The legislature’s Appropriations Committee adopted a $55.7 billion two-year budget Tuesday evening that invests in K-12 schools, higher education, child care and other social services — but would require Connecticut to legally exceed its spending cap for the first time since 2007 and reform another key savings program.
The Democratic-controlled panel voted 40-13 to adopt the plan along party lines, which also delays raises for most state employees for one year, cancels pay hikes for constitutional officers, underfunds guaranteed health care benefits for retired workers, and rejects bus and rail fare increases sought by Gov. Ned Lamont.
The committee proposed $27.3 billion for next fiscal year, boosting appropriations more than 4% and exceeding the spending cap — which aligns spending growth with household income and inflation — by $215 million. Its budget would total $28.5 billion in 2026-27, boosting spending by about 5%.
A precursor to final budget negotiations with Lamont, the committee’s spending plan is more of a rough draft this year than it has been in previous years. Any state budget adopted before the regular session ends on June 4 likely will be revised dramatically this summer or fall.
“Government is not a business,” said Rep. Toni E. Walker, D-New Haven, co-chairwoman of the Appropriations Committee. “Government cannot fail. It cannot stop.”

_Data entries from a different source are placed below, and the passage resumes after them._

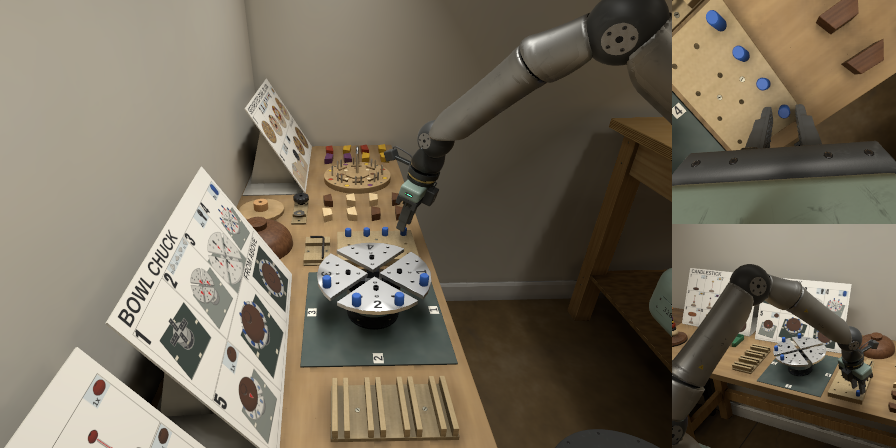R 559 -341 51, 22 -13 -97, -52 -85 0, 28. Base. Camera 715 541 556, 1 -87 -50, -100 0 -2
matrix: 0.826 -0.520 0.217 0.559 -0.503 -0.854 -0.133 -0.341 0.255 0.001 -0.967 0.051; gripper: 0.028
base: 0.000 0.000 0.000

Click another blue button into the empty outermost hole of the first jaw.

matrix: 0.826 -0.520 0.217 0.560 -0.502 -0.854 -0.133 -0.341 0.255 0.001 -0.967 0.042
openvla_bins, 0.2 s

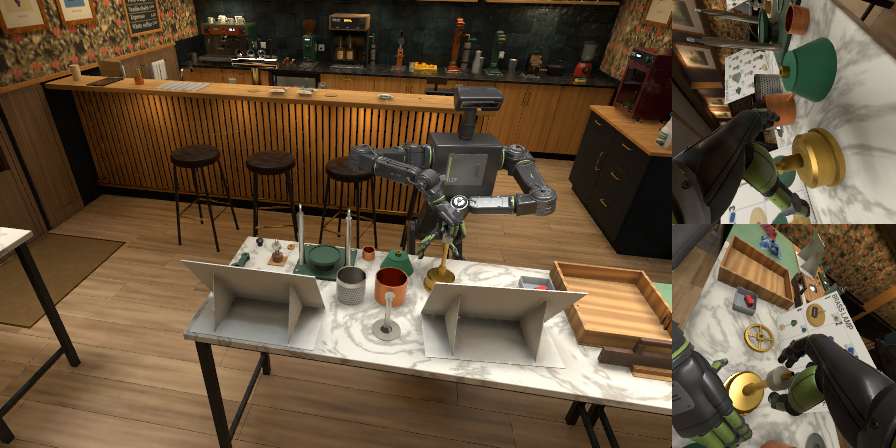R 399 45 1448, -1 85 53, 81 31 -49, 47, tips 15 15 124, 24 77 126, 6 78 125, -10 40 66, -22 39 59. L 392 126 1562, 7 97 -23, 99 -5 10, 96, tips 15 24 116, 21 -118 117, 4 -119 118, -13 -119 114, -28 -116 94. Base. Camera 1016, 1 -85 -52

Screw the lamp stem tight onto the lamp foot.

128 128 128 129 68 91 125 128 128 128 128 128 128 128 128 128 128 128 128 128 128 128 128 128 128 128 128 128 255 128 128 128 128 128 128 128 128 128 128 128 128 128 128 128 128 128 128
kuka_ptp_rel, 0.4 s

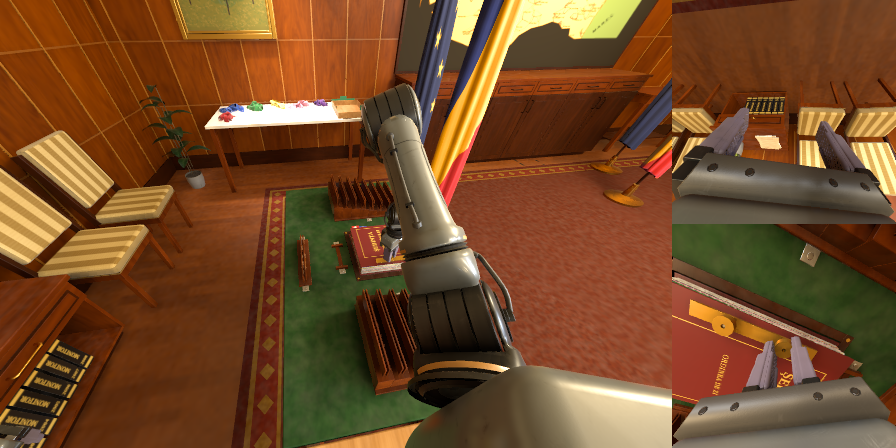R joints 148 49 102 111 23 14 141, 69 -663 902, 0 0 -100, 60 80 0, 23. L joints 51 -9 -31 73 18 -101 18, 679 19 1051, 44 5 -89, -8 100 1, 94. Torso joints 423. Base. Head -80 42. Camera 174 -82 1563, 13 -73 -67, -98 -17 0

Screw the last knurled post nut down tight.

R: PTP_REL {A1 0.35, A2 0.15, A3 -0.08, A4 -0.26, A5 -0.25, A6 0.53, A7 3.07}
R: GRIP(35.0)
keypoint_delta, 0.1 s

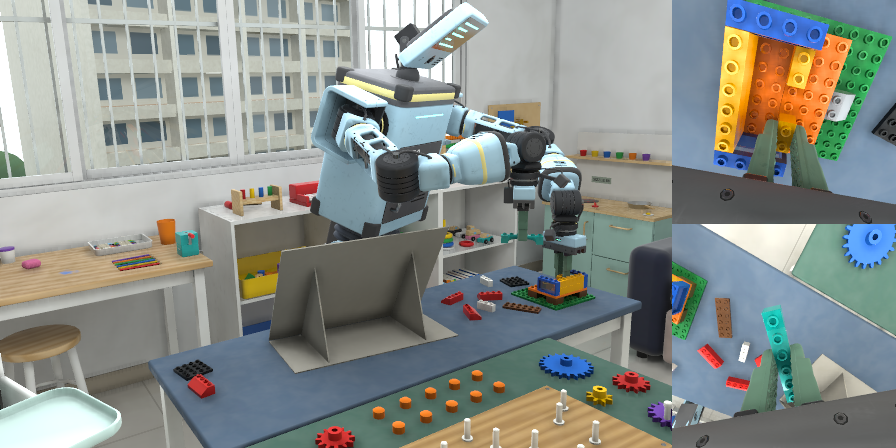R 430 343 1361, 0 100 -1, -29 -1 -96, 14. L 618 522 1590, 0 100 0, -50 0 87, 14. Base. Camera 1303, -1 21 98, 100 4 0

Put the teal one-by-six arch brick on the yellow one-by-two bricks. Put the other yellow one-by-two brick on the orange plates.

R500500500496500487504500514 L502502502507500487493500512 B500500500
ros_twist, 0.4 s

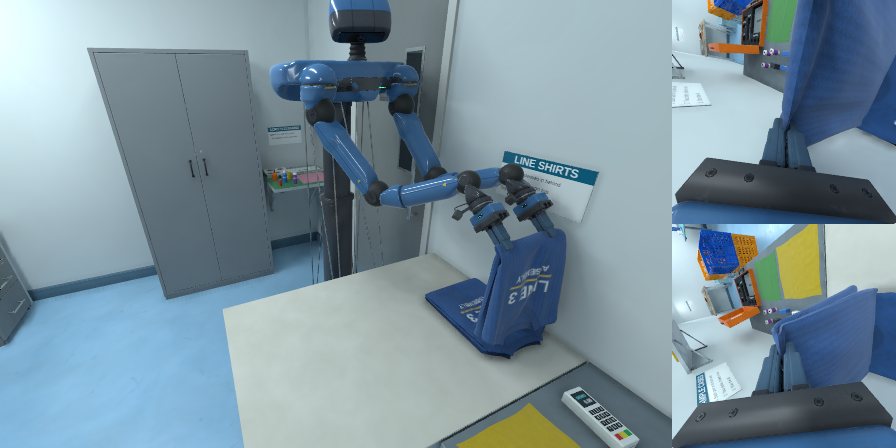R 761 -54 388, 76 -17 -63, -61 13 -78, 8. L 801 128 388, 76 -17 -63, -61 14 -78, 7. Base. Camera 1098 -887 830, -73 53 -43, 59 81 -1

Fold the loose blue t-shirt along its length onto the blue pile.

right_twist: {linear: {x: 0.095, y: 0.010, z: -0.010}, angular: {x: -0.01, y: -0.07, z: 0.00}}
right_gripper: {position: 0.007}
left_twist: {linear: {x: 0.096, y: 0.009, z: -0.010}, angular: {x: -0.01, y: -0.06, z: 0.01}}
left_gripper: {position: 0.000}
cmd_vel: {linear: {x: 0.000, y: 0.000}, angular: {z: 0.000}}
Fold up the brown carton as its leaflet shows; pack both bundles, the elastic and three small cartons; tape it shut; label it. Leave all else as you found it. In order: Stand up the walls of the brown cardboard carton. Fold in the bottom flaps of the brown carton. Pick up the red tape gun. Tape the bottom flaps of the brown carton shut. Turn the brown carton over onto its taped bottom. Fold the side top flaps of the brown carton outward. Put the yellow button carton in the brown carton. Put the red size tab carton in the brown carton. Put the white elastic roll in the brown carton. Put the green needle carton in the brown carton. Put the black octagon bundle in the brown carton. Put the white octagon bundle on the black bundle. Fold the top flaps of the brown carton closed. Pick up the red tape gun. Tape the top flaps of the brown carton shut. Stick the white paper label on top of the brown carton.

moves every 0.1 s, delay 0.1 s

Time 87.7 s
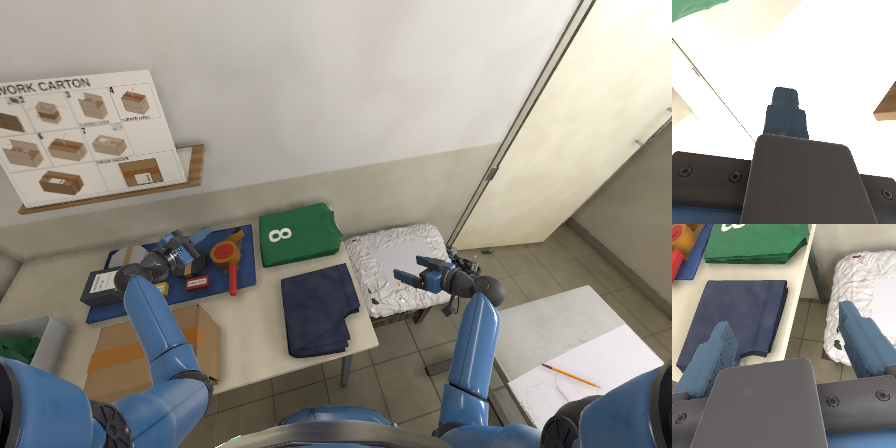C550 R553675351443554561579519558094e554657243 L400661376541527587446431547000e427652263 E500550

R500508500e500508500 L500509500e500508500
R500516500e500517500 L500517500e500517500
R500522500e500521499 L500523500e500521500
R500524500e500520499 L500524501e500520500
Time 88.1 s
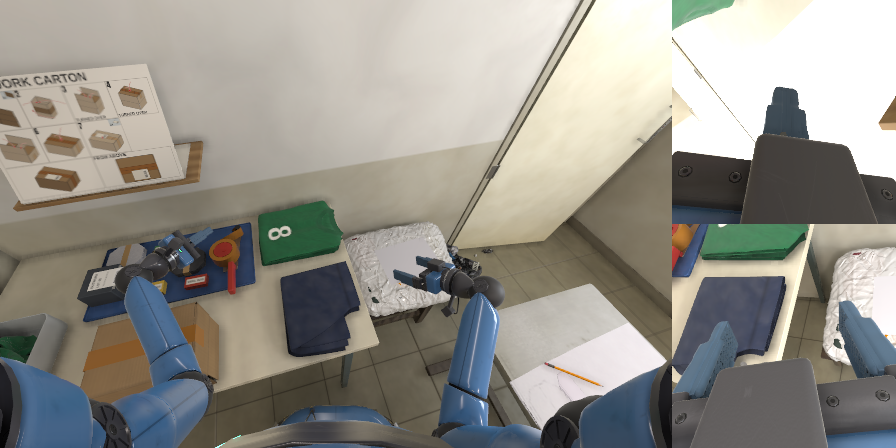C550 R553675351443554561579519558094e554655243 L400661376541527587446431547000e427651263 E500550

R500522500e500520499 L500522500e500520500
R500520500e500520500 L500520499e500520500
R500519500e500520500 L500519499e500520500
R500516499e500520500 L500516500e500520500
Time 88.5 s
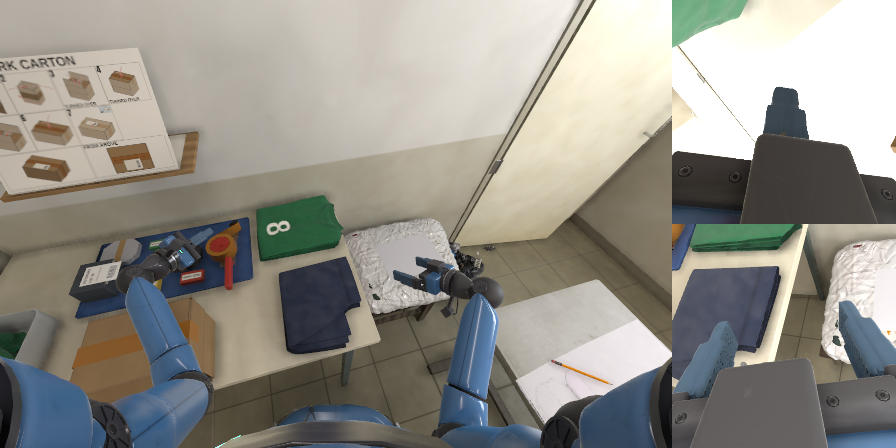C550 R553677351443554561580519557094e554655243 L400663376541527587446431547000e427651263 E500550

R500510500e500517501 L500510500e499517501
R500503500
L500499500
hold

Even before reckoning with shrinking federal aid, committee leaders say they faced difficult decisions after a series of state budget caps forced Connecticut to save excessively for the past eight years, weakening many core services.
“I think that government is what we do — when we need to have it — for those days that are the worst days of all,” said Sen. Cathy Osten, the other co-chairwoman of the committee. “There is a reason for good government, and this budget is a budget that’s about real people with real families and real problems. And I am not willing to let them go and try to figure it out on their own.”
Big investments in education
The committee identified many needs in education, particularly at the local K-12 level.
Legislators pushed back against Lamont earlier this year, ordering $40 million in supplemental aid this fiscal year to local schools to offset what many called a crisis in special education. The School and State Finance Project, a nonpartisan education policy group, estimated districts needed $108 million.
The governor has proposed sending schools an extra $40 million annually for special education, but not for another two years. The committee budget released early Tuesday maintained the extra $40 million in state payments in both the 2025-26 and 2026-27 fiscal years.
But during the debate, the committee boosted that figure, recommending $124 million in extra special education grants in each of the next two years.
Democratic legislators, frustrated by Republican calls to keep the plan under the spending cap, proposed the increase to $124 million to test whether the GOP would reject aid to their communities over the cap issue. The amendment passed 45-6 with broad, bipartisan support.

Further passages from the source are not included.